Human-like scrolling and anti-detection

After the scroll loop is fast and verified, the next concern is whether it can bypass detection. Major platforms, including social feeds, large eCommerce sites, and professional networks, use scroll behavior as a component of their bot risk scoring. The default Puppeteer scrolling generates several signals that detection scripts can flag. For example, the timing between scrolls is constant to the millisecond, and the scroll distance is identical on every iteration.

Furthermore, there's an absence of mouse movement between scrolls, and no micro-pauses, re-reads, or upward scrolls are present. These patterns are rarely seen in a real user visit. The fix is to introduce variance at every level a detection script can measure. Although none of the techniques below guarantee that you won't be flagged (because no client-side method can), they collectively remove the most obvious statistical fingerprints.

Inject variance in timing and distance

A real visitor doesn't scroll at a perfectly even rate and doesn't move the same number of pixels each time. These 2 short helpers replace the constants:

const randomDelay = (min, max) =>
new Promise(r => setTimeout(r, Math.random() * (max - min) + min));
await randomDelay(600, 1800);
await page.evaluate(() => {
const factor = 0.6 + Math.random() * 0.4;
window.scrollBy(0, window.innerHeight * factor);
});

The displayed values are for illustrative purposes only. They must be tuned according to your target application. The core principle to follow is variance, and not the specific numerical values. You should use a different scroll amount and a different pause length during each iteration. The removal of the constant-distance and constant-delay signals represents one of the most accessible and low-cost anti-detection improvements.

Add mouse movement

Real user activity involves mouse movement during reading. The page.mouse.move() function generates CDP input events, making the activity indistinguishable from hardware mouse input in DevTools Protocol traces:

async function humanMouseMove(page) {
const x = 100 + Math.random() * 1000;
const y = 100 + Math.random() * 700;
await page.mouse.move(x, y, { steps: 10 + Math.floor(Math.random() * 10) });
}

The steps parameter breaks the movement into intermediate points. This generates a curved path and avoids the instantaneous "teleport" effect.
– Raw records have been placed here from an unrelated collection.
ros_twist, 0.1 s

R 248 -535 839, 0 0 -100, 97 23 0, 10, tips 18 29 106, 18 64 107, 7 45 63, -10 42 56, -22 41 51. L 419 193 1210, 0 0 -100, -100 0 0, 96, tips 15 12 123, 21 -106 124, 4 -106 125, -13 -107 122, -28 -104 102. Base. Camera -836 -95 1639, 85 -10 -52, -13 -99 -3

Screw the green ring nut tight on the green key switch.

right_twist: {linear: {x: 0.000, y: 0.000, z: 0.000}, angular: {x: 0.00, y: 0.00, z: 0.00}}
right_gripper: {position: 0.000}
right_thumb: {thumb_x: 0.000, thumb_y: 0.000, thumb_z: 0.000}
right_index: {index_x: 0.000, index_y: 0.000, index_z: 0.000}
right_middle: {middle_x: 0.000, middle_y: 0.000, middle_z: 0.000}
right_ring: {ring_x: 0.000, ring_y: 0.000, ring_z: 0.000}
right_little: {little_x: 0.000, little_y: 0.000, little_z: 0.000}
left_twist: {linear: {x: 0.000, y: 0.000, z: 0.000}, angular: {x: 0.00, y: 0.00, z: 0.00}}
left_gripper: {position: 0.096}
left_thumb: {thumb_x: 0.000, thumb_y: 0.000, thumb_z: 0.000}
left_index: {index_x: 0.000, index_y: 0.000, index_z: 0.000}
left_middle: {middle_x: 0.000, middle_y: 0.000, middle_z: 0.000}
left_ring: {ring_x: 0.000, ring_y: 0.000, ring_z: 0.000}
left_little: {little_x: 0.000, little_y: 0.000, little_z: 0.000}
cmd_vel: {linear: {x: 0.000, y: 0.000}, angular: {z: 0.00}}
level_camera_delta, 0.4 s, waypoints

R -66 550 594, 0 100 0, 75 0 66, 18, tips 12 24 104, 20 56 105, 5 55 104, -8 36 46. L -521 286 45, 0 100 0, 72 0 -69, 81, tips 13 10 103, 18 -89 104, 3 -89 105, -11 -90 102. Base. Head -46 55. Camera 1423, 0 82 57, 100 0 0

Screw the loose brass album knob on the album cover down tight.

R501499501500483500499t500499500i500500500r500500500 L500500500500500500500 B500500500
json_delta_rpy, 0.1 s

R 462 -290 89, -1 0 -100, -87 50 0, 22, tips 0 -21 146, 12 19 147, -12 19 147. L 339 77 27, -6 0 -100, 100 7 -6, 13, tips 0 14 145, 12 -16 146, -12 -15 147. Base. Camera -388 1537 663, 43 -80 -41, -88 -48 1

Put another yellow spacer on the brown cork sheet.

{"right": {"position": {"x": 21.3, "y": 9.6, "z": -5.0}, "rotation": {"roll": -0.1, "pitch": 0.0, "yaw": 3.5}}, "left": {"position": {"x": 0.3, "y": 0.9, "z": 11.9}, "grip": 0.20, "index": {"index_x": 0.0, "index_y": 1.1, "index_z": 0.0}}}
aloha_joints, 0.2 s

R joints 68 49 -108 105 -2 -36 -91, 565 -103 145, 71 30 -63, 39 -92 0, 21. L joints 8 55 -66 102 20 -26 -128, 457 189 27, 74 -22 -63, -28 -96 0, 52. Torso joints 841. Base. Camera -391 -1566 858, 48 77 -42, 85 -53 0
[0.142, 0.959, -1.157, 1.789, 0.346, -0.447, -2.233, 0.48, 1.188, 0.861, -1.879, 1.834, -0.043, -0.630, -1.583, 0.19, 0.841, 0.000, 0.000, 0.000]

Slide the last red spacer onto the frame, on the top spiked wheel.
Use mouse.wheel() for natural scrolling

The window.scrollTo() call is purely programmatic. In contrast, page.mouse.wheel({ deltaY: n }) dispatches a real wheel event, which more accurately matches a visitor scrolling with a trackpad or mouse wheel:

await page.mouse.move(600, 400);
await page.mouse.wheel({ deltaY: 400 + Math.random() * 200 });

Wheel events follow the same code paths that real input devices trigger. It's a stronger match than when you use the programmatic scrollTo() call.

Insert occasional upward scrolls

In order to better simulate the behavior of actual users who frequently return to previous sections for re-reading, it's recommended to implement an occasional upward scroll of a minor distance after every 5 or 6 iterations before proceeding further down the page.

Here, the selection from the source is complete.